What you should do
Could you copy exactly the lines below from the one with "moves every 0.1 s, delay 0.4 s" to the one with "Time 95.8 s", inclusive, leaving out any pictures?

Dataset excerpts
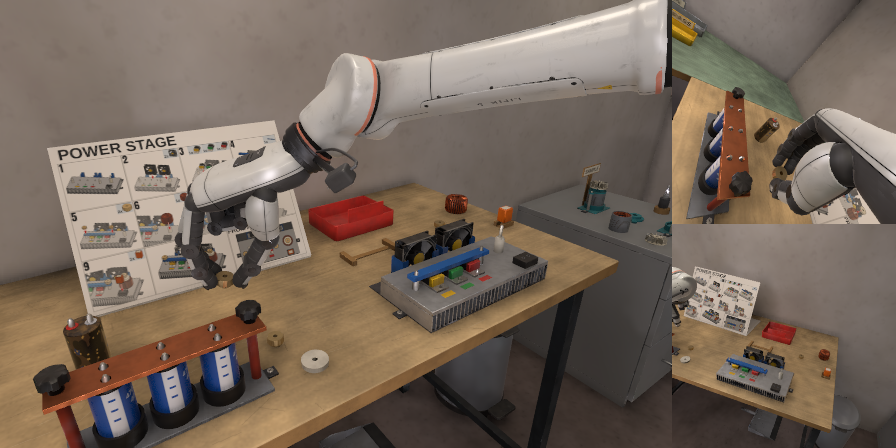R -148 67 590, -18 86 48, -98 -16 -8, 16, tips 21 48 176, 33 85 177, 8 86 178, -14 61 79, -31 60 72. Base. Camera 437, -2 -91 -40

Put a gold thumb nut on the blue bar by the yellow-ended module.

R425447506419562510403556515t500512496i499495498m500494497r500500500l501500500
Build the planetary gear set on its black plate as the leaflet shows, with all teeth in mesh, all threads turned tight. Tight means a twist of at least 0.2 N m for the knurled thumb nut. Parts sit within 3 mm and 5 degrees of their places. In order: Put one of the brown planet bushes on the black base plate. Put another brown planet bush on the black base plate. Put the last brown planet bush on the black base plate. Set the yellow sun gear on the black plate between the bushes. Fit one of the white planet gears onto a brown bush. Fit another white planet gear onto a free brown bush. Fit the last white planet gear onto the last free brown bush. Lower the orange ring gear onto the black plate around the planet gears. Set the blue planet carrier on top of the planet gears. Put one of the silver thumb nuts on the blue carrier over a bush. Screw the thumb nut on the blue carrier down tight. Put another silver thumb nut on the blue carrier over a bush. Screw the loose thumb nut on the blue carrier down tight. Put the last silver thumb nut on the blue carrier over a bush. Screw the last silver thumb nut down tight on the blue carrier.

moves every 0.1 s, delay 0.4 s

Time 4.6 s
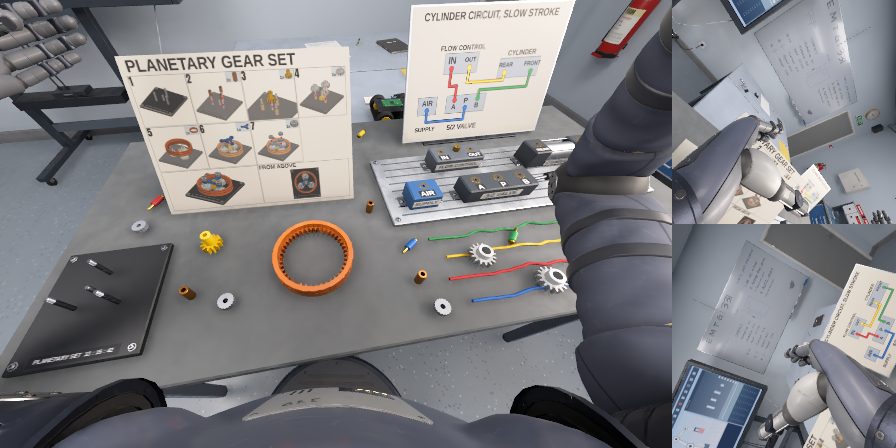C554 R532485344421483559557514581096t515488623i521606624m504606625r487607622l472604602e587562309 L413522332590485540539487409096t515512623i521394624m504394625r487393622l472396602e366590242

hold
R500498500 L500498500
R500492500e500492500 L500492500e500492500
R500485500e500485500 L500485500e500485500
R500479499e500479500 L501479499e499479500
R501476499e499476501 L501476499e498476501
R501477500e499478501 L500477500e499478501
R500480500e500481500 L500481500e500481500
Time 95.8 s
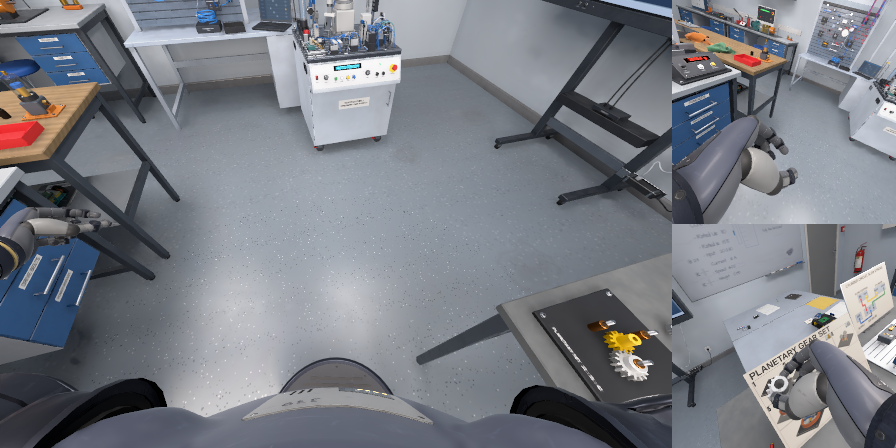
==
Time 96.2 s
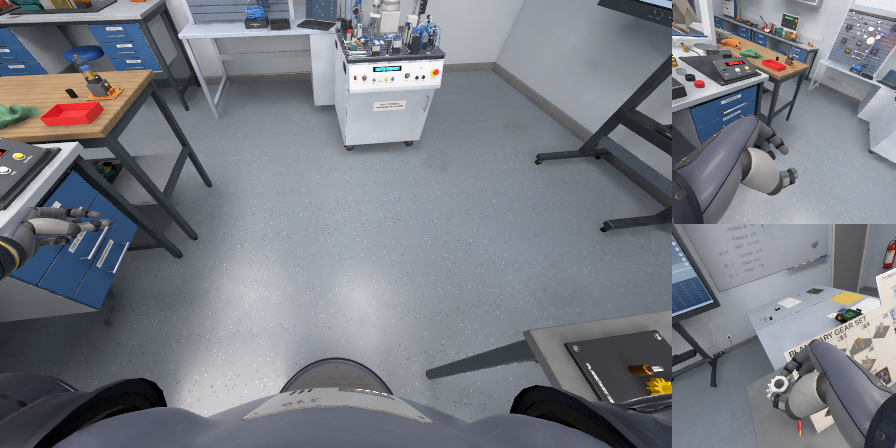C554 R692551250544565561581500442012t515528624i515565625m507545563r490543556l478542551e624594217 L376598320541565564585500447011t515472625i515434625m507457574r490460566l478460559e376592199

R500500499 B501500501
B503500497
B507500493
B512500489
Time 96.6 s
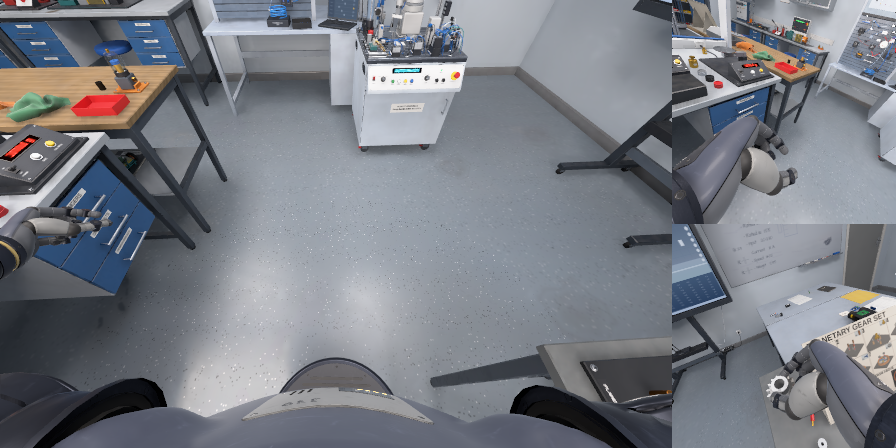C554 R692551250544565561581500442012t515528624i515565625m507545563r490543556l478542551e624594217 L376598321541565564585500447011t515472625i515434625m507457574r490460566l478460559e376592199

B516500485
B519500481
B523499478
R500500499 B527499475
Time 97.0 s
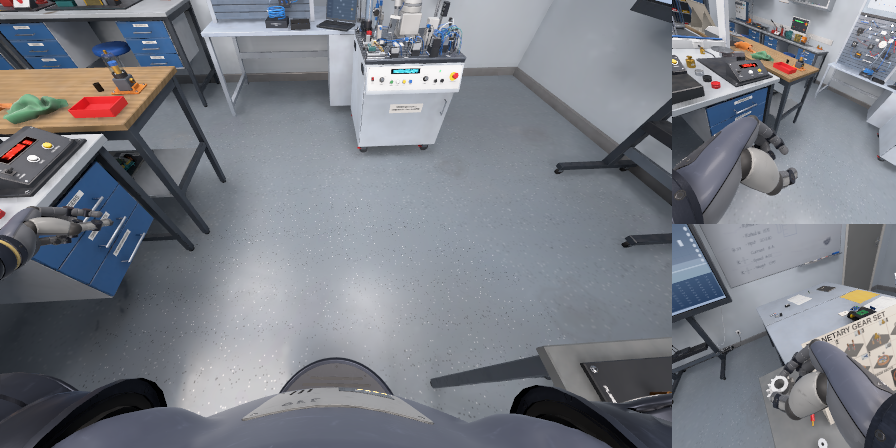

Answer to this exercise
moves every 0.1 s, delay 0.4 s

Time 4.6 s
C554 R532485344421483559557514581096t515488623i521606624m504606625r487607622l472604602e587562309 L413522332590485540539487409096t515512623i521394624m504394625r487393622l472396602e366590242

hold
R500498500 L500498500
R500492500e500492500 L500492500e500492500
R500485500e500485500 L500485500e500485500
R500479499e500479500 L501479499e499479500
R501476499e499476501 L501476499e498476501
R501477500e499478501 L500477500e499478501
R500480500e500481500 L500481500e500481500
Time 95.8 s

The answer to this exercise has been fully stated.